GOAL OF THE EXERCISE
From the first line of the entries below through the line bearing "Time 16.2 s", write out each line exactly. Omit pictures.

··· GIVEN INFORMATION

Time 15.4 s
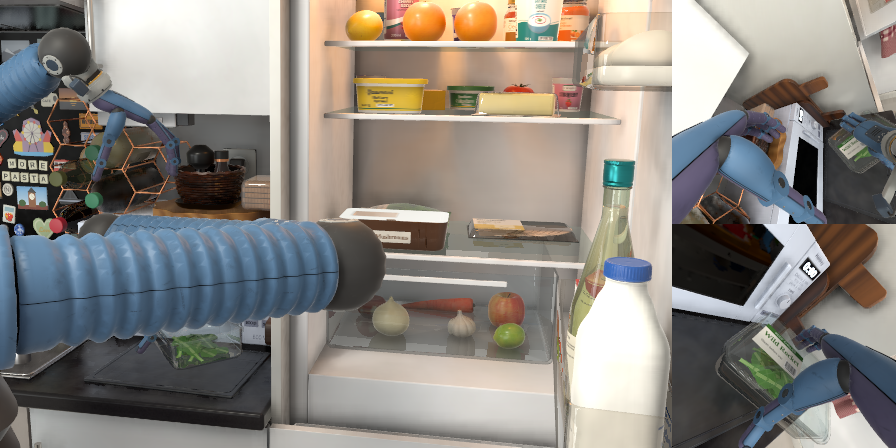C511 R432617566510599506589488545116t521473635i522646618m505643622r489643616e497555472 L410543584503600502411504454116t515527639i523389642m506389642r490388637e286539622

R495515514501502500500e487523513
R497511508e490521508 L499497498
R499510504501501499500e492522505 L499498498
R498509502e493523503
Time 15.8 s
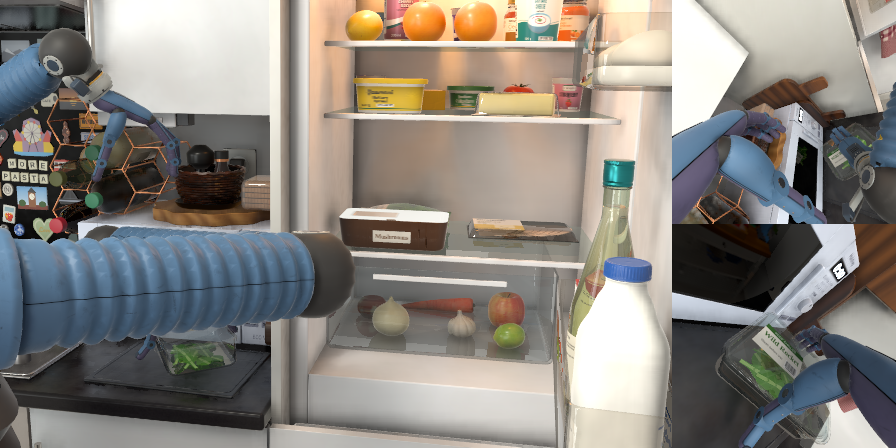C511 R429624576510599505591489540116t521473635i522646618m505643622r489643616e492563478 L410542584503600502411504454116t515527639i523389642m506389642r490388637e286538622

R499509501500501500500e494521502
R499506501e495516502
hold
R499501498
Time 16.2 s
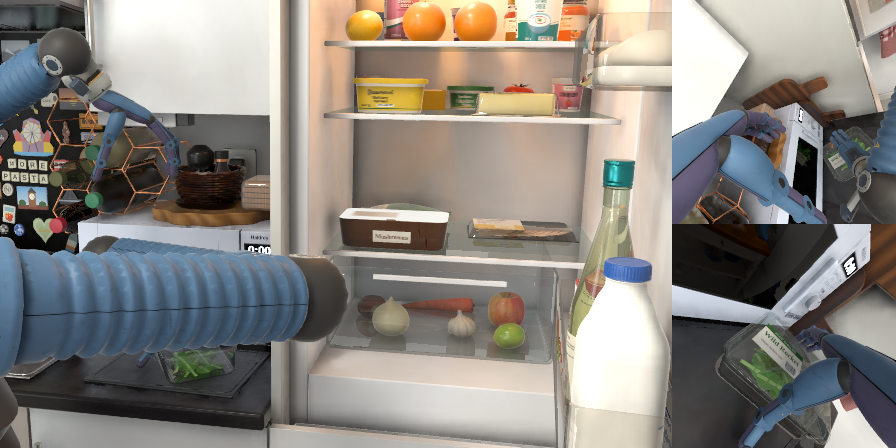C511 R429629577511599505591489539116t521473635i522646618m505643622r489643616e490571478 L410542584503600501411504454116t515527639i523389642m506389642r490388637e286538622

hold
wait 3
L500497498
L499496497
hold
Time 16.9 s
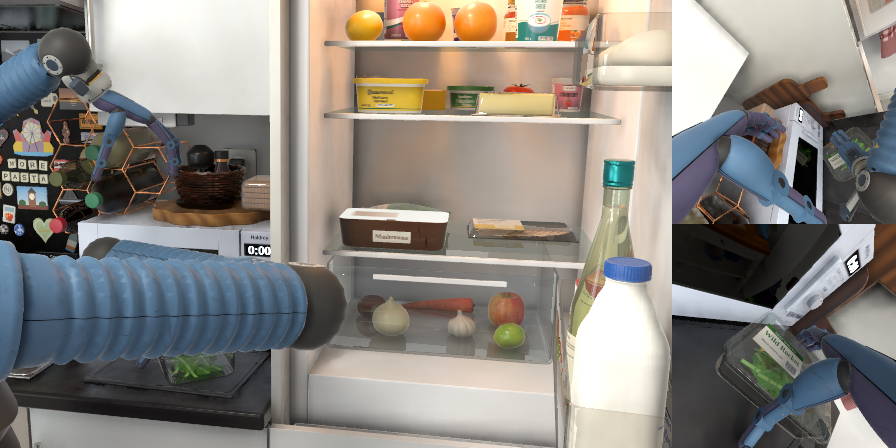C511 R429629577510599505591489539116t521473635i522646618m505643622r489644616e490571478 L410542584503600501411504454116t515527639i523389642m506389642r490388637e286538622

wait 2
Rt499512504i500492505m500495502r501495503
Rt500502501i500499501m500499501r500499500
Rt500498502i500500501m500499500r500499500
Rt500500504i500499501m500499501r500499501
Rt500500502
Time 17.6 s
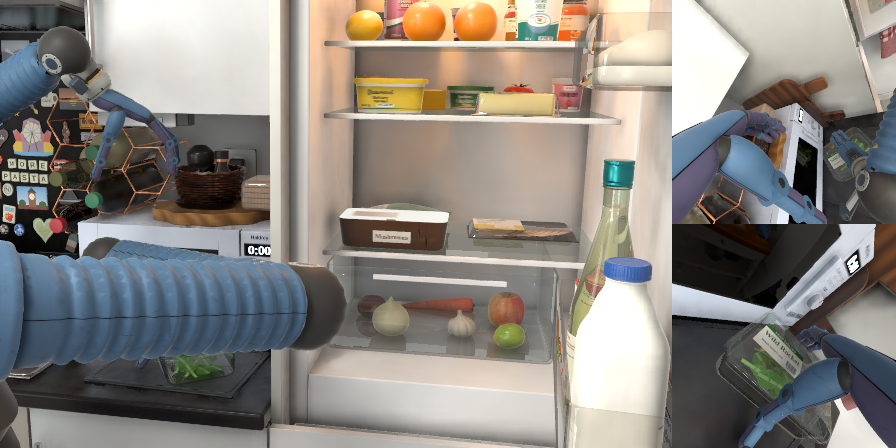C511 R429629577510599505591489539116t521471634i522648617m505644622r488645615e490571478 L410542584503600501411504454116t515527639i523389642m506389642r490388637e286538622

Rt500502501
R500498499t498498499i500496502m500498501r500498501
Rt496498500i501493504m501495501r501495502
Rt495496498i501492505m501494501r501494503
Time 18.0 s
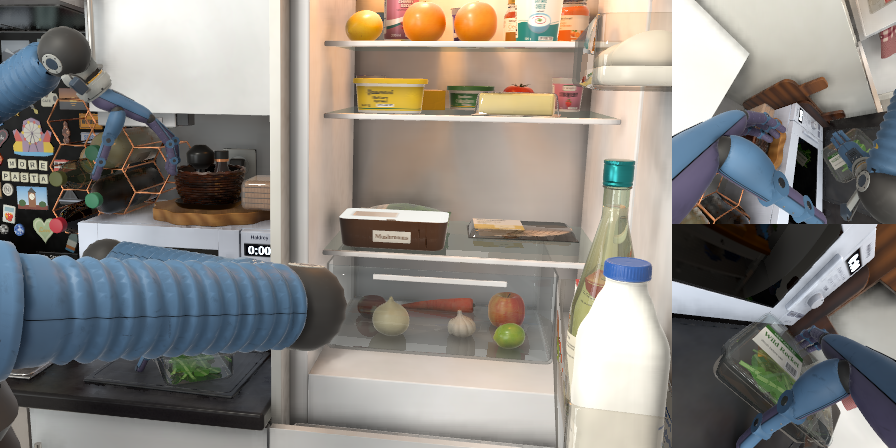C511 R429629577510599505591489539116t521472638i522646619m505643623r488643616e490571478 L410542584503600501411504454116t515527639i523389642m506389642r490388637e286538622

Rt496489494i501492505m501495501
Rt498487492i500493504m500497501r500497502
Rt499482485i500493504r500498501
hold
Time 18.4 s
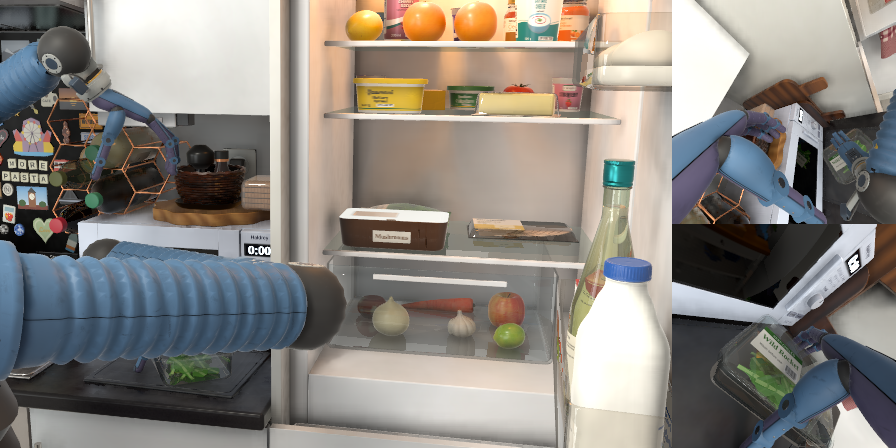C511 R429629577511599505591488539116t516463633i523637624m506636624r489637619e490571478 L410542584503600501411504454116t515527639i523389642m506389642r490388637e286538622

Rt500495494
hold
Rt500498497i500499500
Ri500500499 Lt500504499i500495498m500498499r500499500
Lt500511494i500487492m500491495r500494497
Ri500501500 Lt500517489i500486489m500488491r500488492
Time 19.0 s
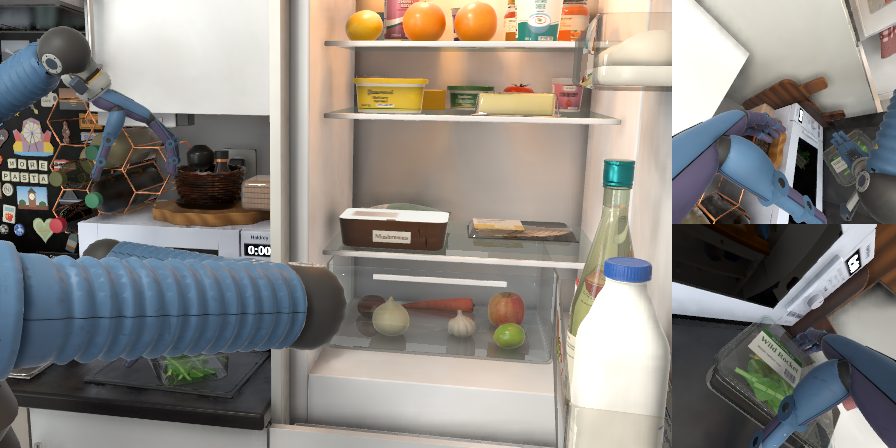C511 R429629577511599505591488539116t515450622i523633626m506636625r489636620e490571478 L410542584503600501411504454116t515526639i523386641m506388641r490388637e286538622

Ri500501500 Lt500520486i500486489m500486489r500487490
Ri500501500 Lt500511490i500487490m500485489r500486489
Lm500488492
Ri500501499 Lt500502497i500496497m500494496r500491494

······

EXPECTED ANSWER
Time 15.4 s
C511 R432617566510599506589488545116t521473635i522646618m505643622r489643616e497555472 L410543584503600502411504454116t515527639i523389642m506389642r490388637e286539622

R495515514501502500500e487523513
R497511508e490521508 L499497498
R499510504501501499500e492522505 L499498498
R498509502e493523503
Time 15.8 s
C511 R429624576510599505591489540116t521473635i522646618m505643622r489643616e492563478 L410542584503600502411504454116t515527639i523389642m506389642r490388637e286538622

R499509501500501500500e494521502
R499506501e495516502
hold
R499501498
Time 16.2 s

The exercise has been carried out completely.